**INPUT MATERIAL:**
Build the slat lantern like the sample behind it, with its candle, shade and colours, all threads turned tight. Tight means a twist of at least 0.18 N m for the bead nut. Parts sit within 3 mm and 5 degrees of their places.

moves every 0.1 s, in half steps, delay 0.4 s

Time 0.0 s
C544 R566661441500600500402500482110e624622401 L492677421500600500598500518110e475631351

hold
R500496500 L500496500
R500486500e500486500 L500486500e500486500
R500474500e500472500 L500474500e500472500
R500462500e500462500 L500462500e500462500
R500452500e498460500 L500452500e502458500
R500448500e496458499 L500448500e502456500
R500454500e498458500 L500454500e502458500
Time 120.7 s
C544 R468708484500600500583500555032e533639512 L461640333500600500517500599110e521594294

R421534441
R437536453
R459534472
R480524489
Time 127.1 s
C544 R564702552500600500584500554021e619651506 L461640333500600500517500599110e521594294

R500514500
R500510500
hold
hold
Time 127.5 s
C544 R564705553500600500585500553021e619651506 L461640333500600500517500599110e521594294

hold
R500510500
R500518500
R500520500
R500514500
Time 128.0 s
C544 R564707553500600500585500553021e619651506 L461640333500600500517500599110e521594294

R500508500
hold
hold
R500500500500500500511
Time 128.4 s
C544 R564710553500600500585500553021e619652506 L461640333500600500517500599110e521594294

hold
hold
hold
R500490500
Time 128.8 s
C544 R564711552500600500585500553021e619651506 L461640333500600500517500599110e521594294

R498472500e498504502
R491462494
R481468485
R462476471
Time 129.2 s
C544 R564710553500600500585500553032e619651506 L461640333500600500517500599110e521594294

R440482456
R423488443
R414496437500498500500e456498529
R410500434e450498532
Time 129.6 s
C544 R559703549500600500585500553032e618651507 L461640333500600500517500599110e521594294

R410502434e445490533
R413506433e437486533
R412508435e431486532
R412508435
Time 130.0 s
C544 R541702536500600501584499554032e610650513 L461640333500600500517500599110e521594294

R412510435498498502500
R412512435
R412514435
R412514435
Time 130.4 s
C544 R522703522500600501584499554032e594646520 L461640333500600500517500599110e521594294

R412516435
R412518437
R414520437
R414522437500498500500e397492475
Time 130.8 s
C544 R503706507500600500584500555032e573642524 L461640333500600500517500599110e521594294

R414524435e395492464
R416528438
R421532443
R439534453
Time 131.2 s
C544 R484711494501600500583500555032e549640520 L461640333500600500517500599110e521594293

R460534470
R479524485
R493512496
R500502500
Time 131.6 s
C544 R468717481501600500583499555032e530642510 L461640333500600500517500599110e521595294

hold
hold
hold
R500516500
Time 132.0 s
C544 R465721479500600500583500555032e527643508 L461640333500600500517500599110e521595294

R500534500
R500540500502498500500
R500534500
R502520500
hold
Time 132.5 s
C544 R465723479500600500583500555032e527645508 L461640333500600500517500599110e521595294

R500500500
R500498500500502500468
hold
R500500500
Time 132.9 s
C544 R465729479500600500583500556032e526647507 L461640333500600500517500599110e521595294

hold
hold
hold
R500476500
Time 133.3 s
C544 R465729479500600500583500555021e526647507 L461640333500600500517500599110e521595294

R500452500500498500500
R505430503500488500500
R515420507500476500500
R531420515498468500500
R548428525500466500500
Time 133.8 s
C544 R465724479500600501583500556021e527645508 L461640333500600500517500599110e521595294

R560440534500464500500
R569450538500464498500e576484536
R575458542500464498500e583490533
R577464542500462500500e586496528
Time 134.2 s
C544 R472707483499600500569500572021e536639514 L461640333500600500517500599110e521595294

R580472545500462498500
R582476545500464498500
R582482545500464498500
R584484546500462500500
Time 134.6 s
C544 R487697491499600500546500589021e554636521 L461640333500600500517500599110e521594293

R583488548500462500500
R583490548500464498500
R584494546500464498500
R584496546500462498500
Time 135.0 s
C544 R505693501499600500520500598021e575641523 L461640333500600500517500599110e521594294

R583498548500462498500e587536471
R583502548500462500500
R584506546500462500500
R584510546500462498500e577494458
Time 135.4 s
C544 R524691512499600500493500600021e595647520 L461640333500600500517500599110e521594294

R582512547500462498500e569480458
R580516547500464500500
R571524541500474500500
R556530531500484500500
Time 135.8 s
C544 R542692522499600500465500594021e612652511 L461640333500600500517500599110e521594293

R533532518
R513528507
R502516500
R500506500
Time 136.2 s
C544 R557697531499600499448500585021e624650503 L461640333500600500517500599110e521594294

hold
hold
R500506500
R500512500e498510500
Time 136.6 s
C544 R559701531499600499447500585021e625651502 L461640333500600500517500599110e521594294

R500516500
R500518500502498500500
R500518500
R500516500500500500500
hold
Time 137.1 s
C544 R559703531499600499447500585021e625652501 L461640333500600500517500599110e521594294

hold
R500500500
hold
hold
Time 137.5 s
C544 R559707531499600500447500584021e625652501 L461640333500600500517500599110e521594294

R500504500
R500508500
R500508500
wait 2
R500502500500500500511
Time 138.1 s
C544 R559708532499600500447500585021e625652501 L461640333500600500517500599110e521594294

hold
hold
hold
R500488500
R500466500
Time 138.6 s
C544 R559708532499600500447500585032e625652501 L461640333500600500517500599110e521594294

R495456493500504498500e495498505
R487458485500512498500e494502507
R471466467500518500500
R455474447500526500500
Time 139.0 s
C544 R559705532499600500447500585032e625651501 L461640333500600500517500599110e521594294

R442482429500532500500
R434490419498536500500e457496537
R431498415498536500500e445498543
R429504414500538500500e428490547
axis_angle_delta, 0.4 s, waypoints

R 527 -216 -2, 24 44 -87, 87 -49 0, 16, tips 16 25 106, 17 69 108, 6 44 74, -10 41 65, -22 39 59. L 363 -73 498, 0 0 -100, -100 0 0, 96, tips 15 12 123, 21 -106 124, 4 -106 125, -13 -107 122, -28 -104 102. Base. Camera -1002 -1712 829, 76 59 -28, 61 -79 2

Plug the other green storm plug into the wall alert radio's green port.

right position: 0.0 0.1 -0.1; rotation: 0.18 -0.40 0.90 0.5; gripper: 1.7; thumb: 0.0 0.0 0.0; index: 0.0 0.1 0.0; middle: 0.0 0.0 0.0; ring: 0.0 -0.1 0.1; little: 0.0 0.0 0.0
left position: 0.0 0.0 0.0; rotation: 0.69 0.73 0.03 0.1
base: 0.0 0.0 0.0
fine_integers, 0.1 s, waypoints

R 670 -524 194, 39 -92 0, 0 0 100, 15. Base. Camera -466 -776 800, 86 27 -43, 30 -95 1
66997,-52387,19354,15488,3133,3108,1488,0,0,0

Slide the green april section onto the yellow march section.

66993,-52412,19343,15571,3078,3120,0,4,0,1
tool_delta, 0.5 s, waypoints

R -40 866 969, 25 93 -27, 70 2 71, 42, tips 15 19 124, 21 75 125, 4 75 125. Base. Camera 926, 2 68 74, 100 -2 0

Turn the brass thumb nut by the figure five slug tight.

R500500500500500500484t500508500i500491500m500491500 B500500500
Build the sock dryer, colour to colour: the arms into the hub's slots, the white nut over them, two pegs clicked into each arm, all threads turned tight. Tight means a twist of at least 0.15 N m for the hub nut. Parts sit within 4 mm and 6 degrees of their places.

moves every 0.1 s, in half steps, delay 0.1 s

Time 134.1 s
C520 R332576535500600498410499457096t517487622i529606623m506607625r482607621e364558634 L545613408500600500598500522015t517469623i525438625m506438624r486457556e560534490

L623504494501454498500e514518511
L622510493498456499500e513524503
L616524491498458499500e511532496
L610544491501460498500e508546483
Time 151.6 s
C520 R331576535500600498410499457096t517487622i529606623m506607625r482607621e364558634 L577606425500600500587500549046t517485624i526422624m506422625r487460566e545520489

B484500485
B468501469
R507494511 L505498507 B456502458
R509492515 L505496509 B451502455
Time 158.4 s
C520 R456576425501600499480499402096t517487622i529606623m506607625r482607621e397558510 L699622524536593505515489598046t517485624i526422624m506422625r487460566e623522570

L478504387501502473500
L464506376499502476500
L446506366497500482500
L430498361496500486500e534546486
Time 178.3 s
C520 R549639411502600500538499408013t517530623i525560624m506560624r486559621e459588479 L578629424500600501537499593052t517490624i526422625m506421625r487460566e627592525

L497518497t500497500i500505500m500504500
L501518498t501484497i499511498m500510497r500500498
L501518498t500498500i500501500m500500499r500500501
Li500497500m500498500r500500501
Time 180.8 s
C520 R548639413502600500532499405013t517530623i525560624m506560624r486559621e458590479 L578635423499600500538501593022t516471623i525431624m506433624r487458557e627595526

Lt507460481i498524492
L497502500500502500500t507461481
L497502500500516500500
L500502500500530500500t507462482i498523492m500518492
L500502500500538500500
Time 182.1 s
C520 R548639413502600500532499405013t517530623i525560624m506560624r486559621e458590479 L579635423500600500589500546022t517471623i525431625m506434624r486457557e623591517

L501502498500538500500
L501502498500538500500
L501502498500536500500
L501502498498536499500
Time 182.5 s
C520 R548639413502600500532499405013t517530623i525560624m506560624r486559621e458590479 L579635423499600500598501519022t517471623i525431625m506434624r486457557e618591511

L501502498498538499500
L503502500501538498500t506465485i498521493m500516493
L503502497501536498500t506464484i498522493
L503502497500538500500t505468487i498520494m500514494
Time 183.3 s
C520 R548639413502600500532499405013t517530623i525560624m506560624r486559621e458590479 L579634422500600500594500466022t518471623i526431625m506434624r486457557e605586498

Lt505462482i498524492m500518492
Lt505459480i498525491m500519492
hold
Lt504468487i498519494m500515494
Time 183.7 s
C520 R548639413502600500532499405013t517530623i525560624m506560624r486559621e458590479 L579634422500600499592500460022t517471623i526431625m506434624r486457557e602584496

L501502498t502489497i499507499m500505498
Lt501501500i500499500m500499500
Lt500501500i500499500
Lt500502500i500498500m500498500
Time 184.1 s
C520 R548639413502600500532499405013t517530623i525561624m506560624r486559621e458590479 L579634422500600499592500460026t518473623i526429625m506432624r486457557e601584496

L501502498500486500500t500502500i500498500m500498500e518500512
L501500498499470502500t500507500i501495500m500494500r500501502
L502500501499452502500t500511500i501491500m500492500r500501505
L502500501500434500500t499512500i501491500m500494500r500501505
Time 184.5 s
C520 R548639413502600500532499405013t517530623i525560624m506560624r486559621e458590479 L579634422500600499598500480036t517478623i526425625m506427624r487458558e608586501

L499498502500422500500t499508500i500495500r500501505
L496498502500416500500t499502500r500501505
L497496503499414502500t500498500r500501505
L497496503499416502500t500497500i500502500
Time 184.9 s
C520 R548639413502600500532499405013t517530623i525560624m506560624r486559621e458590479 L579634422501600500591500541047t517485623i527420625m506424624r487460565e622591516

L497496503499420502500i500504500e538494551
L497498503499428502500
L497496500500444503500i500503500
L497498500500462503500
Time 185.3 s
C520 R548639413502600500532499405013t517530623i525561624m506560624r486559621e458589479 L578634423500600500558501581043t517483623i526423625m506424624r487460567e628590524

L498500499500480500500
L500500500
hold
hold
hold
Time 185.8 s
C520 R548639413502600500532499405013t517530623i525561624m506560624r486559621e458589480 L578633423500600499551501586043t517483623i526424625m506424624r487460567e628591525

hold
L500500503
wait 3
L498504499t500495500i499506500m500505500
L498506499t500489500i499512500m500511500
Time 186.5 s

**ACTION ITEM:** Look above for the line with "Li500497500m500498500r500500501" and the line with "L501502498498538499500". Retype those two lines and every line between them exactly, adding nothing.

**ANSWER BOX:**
Li500497500m500498500r500500501
Time 180.8 s
C520 R548639413502600500532499405013t517530623i525560624m506560624r486559621e458590479 L578635423499600500538501593022t516471623i525431624m506433624r487458557e627595526

Lt507460481i498524492
L497502500500502500500t507461481
L497502500500516500500
L500502500500530500500t507462482i498523492m500518492
L500502500500538500500
Time 182.1 s
C520 R548639413502600500532499405013t517530623i525560624m506560624r486559621e458590479 L579635423500600500589500546022t517471623i525431625m506434624r486457557e623591517

L501502498500538500500
L501502498500538500500
L501502498500536500500
L501502498498536499500
Time 182.5 s
C520 R548639413502600500532499405013t517530623i525560624m506560624r486559621e458590479 L579635423499600500598501519022t517471623i525431625m506434624r486457557e618591511

L501502498498538499500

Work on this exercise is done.